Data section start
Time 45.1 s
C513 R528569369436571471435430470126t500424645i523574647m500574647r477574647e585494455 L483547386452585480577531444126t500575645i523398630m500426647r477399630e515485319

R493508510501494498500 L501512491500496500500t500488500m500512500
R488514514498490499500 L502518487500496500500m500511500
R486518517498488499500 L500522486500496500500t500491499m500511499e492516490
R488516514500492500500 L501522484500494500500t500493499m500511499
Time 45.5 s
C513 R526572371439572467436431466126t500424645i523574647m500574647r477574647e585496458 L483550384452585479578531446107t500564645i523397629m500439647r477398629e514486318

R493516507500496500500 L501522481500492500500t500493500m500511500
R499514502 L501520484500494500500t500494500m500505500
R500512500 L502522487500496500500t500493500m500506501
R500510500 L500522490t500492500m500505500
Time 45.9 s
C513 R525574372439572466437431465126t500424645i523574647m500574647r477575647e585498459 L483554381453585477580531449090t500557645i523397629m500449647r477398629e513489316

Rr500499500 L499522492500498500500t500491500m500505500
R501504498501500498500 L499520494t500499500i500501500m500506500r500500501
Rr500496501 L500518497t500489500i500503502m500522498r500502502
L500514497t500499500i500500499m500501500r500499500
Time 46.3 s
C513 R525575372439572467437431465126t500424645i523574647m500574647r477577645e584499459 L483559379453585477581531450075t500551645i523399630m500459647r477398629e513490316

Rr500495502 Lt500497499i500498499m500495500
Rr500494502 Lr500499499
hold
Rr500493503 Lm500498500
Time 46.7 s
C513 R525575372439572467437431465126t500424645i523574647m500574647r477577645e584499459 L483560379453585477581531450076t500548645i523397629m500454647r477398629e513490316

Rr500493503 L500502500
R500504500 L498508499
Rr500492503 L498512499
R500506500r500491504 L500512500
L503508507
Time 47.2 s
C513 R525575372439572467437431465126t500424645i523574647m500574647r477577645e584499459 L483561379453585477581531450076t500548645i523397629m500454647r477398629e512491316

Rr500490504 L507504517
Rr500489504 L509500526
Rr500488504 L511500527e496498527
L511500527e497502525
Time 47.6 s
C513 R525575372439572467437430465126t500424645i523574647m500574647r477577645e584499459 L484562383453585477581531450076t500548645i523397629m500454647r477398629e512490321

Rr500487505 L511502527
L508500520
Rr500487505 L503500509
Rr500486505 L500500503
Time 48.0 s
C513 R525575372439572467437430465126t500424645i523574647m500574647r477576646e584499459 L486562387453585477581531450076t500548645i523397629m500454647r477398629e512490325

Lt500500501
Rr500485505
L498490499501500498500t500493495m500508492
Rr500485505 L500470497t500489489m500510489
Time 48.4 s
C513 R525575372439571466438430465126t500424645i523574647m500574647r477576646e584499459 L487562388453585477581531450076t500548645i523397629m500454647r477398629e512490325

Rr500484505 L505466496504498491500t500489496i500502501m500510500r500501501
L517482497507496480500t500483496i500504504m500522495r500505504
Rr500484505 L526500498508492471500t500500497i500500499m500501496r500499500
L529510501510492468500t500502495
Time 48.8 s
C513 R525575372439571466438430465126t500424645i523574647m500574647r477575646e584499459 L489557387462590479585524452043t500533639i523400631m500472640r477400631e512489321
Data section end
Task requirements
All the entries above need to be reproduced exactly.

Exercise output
Time 45.1 s
C513 R528569369436571471435430470126t500424645i523574647m500574647r477574647e585494455 L483547386452585480577531444126t500575645i523398630m500426647r477399630e515485319

R493508510501494498500 L501512491500496500500t500488500m500512500
R488514514498490499500 L502518487500496500500m500511500
R486518517498488499500 L500522486500496500500t500491499m500511499e492516490
R488516514500492500500 L501522484500494500500t500493499m500511499
Time 45.5 s
C513 R526572371439572467436431466126t500424645i523574647m500574647r477574647e585496458 L483550384452585479578531446107t500564645i523397629m500439647r477398629e514486318

R493516507500496500500 L501522481500492500500t500493500m500511500
R499514502 L501520484500494500500t500494500m500505500
R500512500 L502522487500496500500t500493500m500506501
R500510500 L500522490t500492500m500505500
Time 45.9 s
C513 R525574372439572466437431465126t500424645i523574647m500574647r477575647e585498459 L483554381453585477580531449090t500557645i523397629m500449647r477398629e513489316

Rr500499500 L499522492500498500500t500491500m500505500
R501504498501500498500 L499520494t500499500i500501500m500506500r500500501
Rr500496501 L500518497t500489500i500503502m500522498r500502502
L500514497t500499500i500500499m500501500r500499500
Time 46.3 s
C513 R525575372439572467437431465126t500424645i523574647m500574647r477577645e584499459 L483559379453585477581531450075t500551645i523399630m500459647r477398629e513490316

Rr500495502 Lt500497499i500498499m500495500
Rr500494502 Lr500499499
hold
Rr500493503 Lm500498500
Time 46.7 s
C513 R525575372439572467437431465126t500424645i523574647m500574647r477577645e584499459 L483560379453585477581531450076t500548645i523397629m500454647r477398629e513490316

Rr500493503 L500502500
R500504500 L498508499
Rr500492503 L498512499
R500506500r500491504 L500512500
L503508507
Time 47.2 s
C513 R525575372439572467437431465126t500424645i523574647m500574647r477577645e584499459 L483561379453585477581531450076t500548645i523397629m500454647r477398629e512491316

Rr500490504 L507504517
Rr500489504 L509500526
Rr500488504 L511500527e496498527
L511500527e497502525
Time 47.6 s
C513 R525575372439572467437430465126t500424645i523574647m500574647r477577645e584499459 L484562383453585477581531450076t500548645i523397629m500454647r477398629e512490321

Rr500487505 L511502527
L508500520
Rr500487505 L503500509
Rr500486505 L500500503
Time 48.0 s
C513 R525575372439572467437430465126t500424645i523574647m500574647r477576646e584499459 L486562387453585477581531450076t500548645i523397629m500454647r477398629e512490325

Lt500500501
Rr500485505
L498490499501500498500t500493495m500508492
Rr500485505 L500470497t500489489m500510489
Time 48.4 s
C513 R525575372439571466438430465126t500424645i523574647m500574647r477576646e584499459 L487562388453585477581531450076t500548645i523397629m500454647r477398629e512490325

Rr500484505 L505466496504498491500t500489496i500502501m500510500r500501501
L517482497507496480500t500483496i500504504m500522495r500505504
Rr500484505 L526500498508492471500t500500497i500500499m500501496r500499500
L529510501510492468500t500502495
Time 48.8 s
C513 R525575372439571466438430465126t500424645i523574647m500574647r477575646e584499459 L489557387462590479585524452043t500533639i523400631m500472640r477400631e512489321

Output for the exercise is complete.